The true meaning of Christmas is that sinners are justified and forgiven by God solely because of what Jesus Christ has done. God announces to us the absolution and by His grace we believe it. It is ours. It is ours because God says so. It is ours because Jesus came into this world to save sinners, and so He came to save us.
To be justified by faith means that God doesn’t see anything sinful in us. Those who reject the doctrine of justification by faith alone are rejecting Christmas and the Christ of Christmas, but they seldom realize this. In fact, they insist that by teaching salvation by works we are honoring God. They think that teaching salvation by grace alone by faith alone through Christ alone without our good deeds is dishonoring God’s law. This is because they suffer from the delusion that sinners must overcome their own sins. If you believe this lie, you will never be free. And the Bible so clearly contradicts this claim.
“Or is He the God of the Jews only? Is He not also the God of the Gentiles? Yes, of the Gentiles also, since there is one God who will justify the circumcised by faith and the uncircumcised through faith. Do we then make void the law through faith? Certainly not! On the contrary, we establish the law.”
Did you hear that? St. Paul is saying here that when we insist we are justified by God without our works, without doing anything good at all, solely and only through faith in Christ, that we establish the law. We don’t tear it down. We don’t deny it. We don’t denigrate it or show disrespect to it. It is showing the supreme disrespect to God’s law for people to claim that they have obeyed it and deserve to go to heaven on that account. We show true respect for God’s law when we admit that we have failed to obey it and when we claim Christ’s obedience instead of our own. I have failed, but Christ did not fail. I have not silenced the law’s demands, but Christ has. I have not pacified God and set his anger aside, but Christ has. And since I have done nothing but get myself deeper and deeper into trouble out of which I could never escape, I will not trust in anything I think, say, or do. No, I will rather trust in Christ alone.
The human heart will by nature believe that the road to heaven is paved by our good works. It is the nature of sin to believe that it is not sin. That is why every faith except for the Christian faith is a false faith. This is also why so many nominal Christians who sincerely believe that they are Christians are not Christians at all because they are trusting in their good works instead of in Christ.

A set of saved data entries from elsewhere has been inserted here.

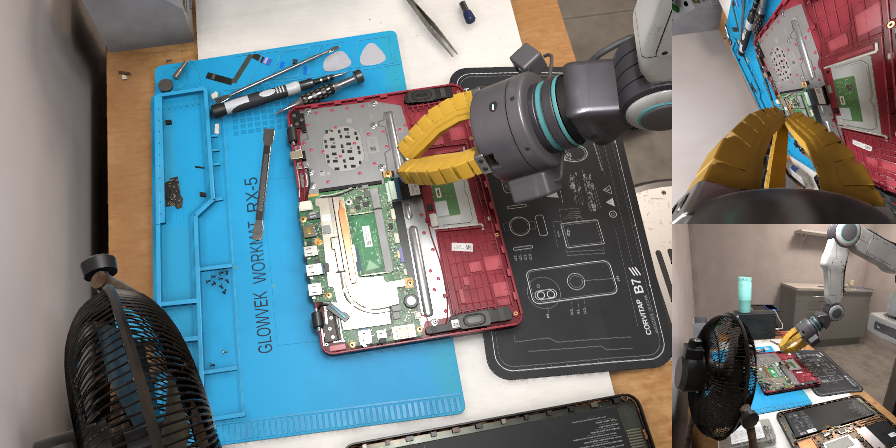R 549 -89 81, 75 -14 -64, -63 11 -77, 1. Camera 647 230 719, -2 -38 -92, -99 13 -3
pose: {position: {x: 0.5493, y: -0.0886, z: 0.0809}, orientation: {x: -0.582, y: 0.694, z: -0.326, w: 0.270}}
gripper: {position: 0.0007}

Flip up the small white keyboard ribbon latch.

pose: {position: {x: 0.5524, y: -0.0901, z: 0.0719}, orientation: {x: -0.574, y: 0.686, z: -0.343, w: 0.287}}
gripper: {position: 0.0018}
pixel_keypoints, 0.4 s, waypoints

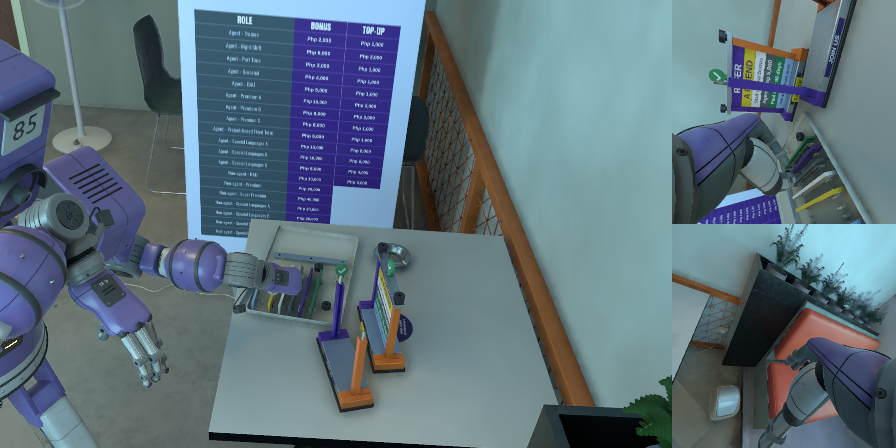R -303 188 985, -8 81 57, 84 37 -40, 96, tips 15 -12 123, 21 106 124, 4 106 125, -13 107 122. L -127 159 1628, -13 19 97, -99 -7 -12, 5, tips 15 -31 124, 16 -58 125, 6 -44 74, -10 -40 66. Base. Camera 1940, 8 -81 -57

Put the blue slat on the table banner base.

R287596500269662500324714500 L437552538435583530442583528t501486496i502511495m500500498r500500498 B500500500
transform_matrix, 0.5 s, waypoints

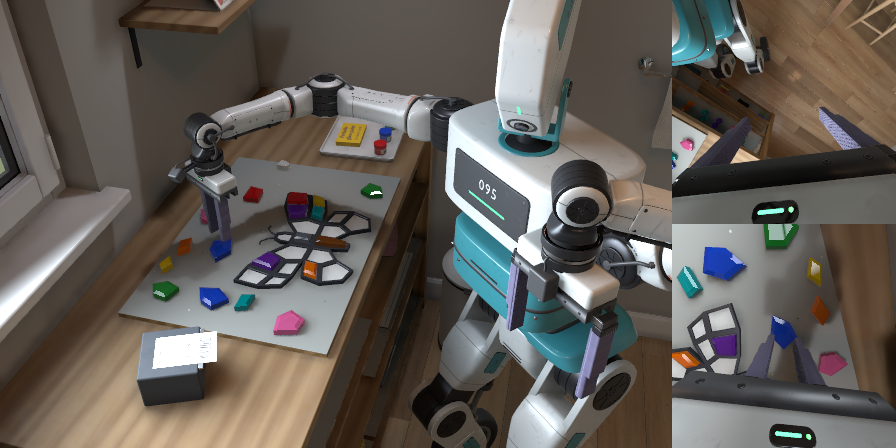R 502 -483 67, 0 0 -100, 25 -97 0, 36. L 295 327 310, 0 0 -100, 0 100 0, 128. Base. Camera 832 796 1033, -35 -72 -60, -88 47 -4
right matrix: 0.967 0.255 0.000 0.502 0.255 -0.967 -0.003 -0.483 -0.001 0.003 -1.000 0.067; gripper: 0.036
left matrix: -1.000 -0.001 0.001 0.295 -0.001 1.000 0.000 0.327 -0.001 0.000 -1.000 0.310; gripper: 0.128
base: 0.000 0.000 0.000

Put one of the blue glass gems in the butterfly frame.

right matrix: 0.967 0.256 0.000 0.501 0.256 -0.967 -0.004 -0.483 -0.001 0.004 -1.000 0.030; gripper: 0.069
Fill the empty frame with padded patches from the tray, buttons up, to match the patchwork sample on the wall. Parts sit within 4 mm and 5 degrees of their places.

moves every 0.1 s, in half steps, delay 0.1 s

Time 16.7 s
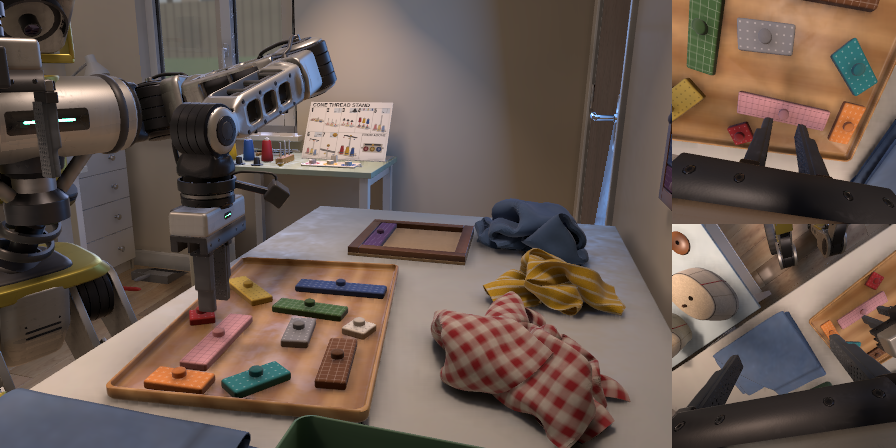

The truth by which the church stands is the truth that God justifies and saves sinners like us through faith in Christ alone. This truth gives all the glory to God. This truth brings comfort to us when our consciences are afraid. This truth distinguishes between Christianity and all human religions. This truth is the foundation for our Christian faith and the guarantee of everlasting life. It is the light that lightens the rest of the Bible, clarifying everything God has ever said to us. Amen.